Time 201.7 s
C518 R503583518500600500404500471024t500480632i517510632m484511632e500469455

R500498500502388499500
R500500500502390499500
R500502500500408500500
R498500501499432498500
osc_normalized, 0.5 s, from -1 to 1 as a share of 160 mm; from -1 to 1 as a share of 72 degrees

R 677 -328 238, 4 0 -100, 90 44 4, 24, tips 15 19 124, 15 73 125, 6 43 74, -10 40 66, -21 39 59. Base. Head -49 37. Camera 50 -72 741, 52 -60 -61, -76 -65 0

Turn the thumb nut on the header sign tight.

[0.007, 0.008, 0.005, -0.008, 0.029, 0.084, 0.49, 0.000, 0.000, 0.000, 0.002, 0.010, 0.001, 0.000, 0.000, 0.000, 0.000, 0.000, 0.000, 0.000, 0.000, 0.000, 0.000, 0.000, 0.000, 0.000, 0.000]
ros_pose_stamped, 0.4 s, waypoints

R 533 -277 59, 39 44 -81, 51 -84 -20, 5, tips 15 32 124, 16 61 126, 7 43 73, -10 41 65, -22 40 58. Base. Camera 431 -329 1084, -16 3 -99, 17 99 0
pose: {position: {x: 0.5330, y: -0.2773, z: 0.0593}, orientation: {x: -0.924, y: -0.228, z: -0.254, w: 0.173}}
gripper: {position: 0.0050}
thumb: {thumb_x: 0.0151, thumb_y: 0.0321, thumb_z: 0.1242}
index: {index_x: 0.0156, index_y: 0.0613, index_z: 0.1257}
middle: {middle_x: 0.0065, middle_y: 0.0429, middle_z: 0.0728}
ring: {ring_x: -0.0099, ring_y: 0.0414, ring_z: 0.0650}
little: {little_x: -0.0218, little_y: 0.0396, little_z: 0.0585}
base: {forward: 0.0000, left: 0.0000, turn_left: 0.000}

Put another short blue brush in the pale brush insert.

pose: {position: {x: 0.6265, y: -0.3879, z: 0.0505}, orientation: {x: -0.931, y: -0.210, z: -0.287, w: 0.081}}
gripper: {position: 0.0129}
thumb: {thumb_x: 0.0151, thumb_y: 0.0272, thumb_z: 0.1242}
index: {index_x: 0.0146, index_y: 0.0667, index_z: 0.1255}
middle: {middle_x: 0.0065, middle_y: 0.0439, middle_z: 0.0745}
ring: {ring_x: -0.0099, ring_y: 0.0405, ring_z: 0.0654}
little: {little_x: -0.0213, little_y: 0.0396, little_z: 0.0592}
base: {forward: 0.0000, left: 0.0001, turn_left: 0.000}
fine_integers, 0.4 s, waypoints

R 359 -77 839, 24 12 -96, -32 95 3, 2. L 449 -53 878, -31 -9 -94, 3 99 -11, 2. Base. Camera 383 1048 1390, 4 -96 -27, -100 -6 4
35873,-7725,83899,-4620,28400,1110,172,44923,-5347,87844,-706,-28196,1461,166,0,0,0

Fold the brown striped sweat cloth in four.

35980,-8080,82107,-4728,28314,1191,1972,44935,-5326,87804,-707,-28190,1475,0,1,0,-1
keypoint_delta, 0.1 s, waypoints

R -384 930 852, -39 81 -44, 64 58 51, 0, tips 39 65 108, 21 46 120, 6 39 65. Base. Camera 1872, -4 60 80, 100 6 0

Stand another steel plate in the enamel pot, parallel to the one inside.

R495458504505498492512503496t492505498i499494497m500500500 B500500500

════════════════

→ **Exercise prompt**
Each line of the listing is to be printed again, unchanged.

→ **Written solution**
Time 201.7 s
C518 R503583518500600500404500471024t500480632i517510632m484511632e500469455

R500498500502388499500
R500500500502390499500
R500502500500408500500
R498500501499432498500
osc_normalized, 0.5 s, from -1 to 1 as a share of 160 mm; from -1 to 1 as a share of 72 degrees

R 677 -328 238, 4 0 -100, 90 44 4, 24, tips 15 19 124, 15 73 125, 6 43 74, -10 40 66, -21 39 59. Base. Head -49 37. Camera 50 -72 741, 52 -60 -61, -76 -65 0

Turn the thumb nut on the header sign tight.

[0.007, 0.008, 0.005, -0.008, 0.029, 0.084, 0.49, 0.000, 0.000, 0.000, 0.002, 0.010, 0.001, 0.000, 0.000, 0.000, 0.000, 0.000, 0.000, 0.000, 0.000, 0.000, 0.000, 0.000, 0.000, 0.000, 0.000]
ros_pose_stamped, 0.4 s, waypoints

R 533 -277 59, 39 44 -81, 51 -84 -20, 5, tips 15 32 124, 16 61 126, 7 43 73, -10 41 65, -22 40 58. Base. Camera 431 -329 1084, -16 3 -99, 17 99 0
pose: {position: {x: 0.5330, y: -0.2773, z: 0.0593}, orientation: {x: -0.924, y: -0.228, z: -0.254, w: 0.173}}
gripper: {position: 0.0050}
thumb: {thumb_x: 0.0151, thumb_y: 0.0321, thumb_z: 0.1242}
index: {index_x: 0.0156, index_y: 0.0613, index_z: 0.1257}
middle: {middle_x: 0.0065, middle_y: 0.0429, middle_z: 0.0728}
ring: {ring_x: -0.0099, ring_y: 0.0414, ring_z: 0.0650}
little: {little_x: -0.0218, little_y: 0.0396, little_z: 0.0585}
base: {forward: 0.0000, left: 0.0000, turn_left: 0.000}

Put another short blue brush in the pale brush insert.

pose: {position: {x: 0.6265, y: -0.3879, z: 0.0505}, orientation: {x: -0.931, y: -0.210, z: -0.287, w: 0.081}}
gripper: {position: 0.0129}
thumb: {thumb_x: 0.0151, thumb_y: 0.0272, thumb_z: 0.1242}
index: {index_x: 0.0146, index_y: 0.0667, index_z: 0.1255}
middle: {middle_x: 0.0065, middle_y: 0.0439, middle_z: 0.0745}
ring: {ring_x: -0.0099, ring_y: 0.0405, ring_z: 0.0654}
little: {little_x: -0.0213, little_y: 0.0396, little_z: 0.0592}
base: {forward: 0.0000, left: 0.0001, turn_left: 0.000}
fine_integers, 0.4 s, waypoints

R 359 -77 839, 24 12 -96, -32 95 3, 2. L 449 -53 878, -31 -9 -94, 3 99 -11, 2. Base. Camera 383 1048 1390, 4 -96 -27, -100 -6 4
35873,-7725,83899,-4620,28400,1110,172,44923,-5347,87844,-706,-28196,1461,166,0,0,0

Fold the brown striped sweat cloth in four.

35980,-8080,82107,-4728,28314,1191,1972,44935,-5326,87804,-707,-28190,1475,0,1,0,-1
keypoint_delta, 0.1 s, waypoints

R -384 930 852, -39 81 -44, 64 58 51, 0, tips 39 65 108, 21 46 120, 6 39 65. Base. Camera 1872, -4 60 80, 100 6 0

Stand another steel plate in the enamel pot, parallel to the one inside.

R495458504505498492512503496t492505498i499494497m500500500 B500500500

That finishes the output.